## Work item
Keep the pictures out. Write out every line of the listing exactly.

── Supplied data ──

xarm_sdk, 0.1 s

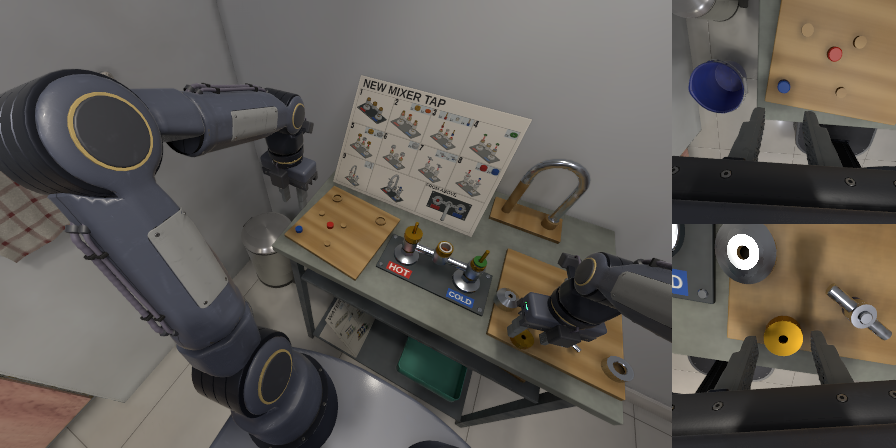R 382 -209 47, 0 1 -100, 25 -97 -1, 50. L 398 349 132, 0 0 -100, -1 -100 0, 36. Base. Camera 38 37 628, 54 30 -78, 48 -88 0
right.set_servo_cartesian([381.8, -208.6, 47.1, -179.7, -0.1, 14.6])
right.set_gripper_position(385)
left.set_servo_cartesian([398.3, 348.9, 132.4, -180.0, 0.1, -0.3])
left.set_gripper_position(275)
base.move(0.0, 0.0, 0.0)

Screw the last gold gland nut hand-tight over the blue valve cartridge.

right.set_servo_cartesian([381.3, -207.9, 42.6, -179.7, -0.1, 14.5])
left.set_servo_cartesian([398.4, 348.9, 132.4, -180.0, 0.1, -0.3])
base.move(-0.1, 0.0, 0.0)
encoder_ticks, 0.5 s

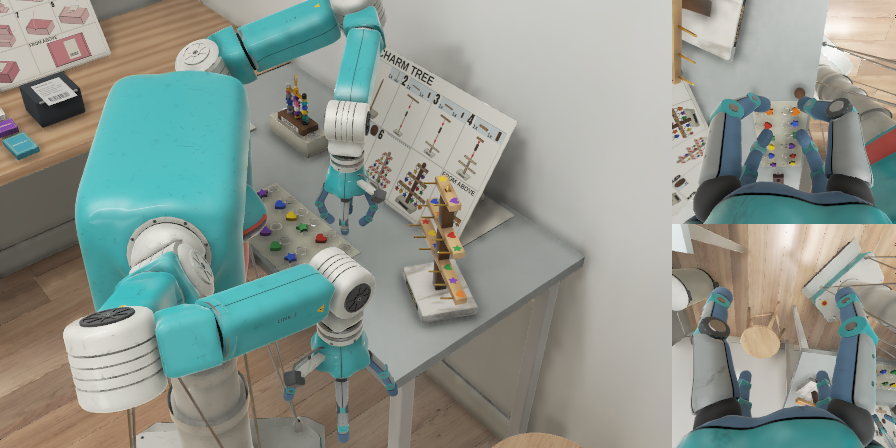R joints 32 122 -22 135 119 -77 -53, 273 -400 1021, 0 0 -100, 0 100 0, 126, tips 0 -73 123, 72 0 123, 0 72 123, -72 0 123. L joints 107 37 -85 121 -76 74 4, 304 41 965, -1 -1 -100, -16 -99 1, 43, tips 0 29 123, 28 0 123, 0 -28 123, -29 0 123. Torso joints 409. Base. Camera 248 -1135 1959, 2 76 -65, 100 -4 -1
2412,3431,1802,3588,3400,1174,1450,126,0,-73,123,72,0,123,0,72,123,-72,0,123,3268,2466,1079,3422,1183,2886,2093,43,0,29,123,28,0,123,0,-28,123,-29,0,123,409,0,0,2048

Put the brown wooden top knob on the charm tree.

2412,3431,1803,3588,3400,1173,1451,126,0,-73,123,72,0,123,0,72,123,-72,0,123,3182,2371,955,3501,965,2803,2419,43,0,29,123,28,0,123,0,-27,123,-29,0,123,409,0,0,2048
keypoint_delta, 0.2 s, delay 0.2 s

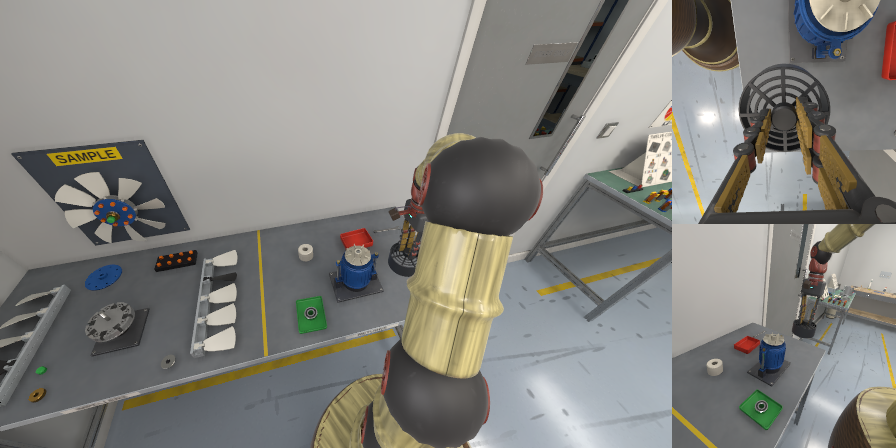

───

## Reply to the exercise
xarm_sdk, 0.1 s

R 382 -209 47, 0 1 -100, 25 -97 -1, 50. L 398 349 132, 0 0 -100, -1 -100 0, 36. Base. Camera 38 37 628, 54 30 -78, 48 -88 0
right.set_servo_cartesian([381.8, -208.6, 47.1, -179.7, -0.1, 14.6])
right.set_gripper_position(385)
left.set_servo_cartesian([398.3, 348.9, 132.4, -180.0, 0.1, -0.3])
left.set_gripper_position(275)
base.move(0.0, 0.0, 0.0)

Screw the last gold gland nut hand-tight over the blue valve cartridge.

right.set_servo_cartesian([381.3, -207.9, 42.6, -179.7, -0.1, 14.5])
left.set_servo_cartesian([398.4, 348.9, 132.4, -180.0, 0.1, -0.3])
base.move(-0.1, 0.0, 0.0)
encoder_ticks, 0.5 s

R joints 32 122 -22 135 119 -77 -53, 273 -400 1021, 0 0 -100, 0 100 0, 126, tips 0 -73 123, 72 0 123, 0 72 123, -72 0 123. L joints 107 37 -85 121 -76 74 4, 304 41 965, -1 -1 -100, -16 -99 1, 43, tips 0 29 123, 28 0 123, 0 -28 123, -29 0 123. Torso joints 409. Base. Camera 248 -1135 1959, 2 76 -65, 100 -4 -1
2412,3431,1802,3588,3400,1174,1450,126,0,-73,123,72,0,123,0,72,123,-72,0,123,3268,2466,1079,3422,1183,2886,2093,43,0,29,123,28,0,123,0,-28,123,-29,0,123,409,0,0,2048

Put the brown wooden top knob on the charm tree.

2412,3431,1803,3588,3400,1173,1451,126,0,-73,123,72,0,123,0,72,123,-72,0,123,3182,2371,955,3501,965,2803,2419,43,0,29,123,28,0,123,0,-27,123,-29,0,123,409,0,0,2048
keypoint_delta, 0.2 s, delay 0.2 s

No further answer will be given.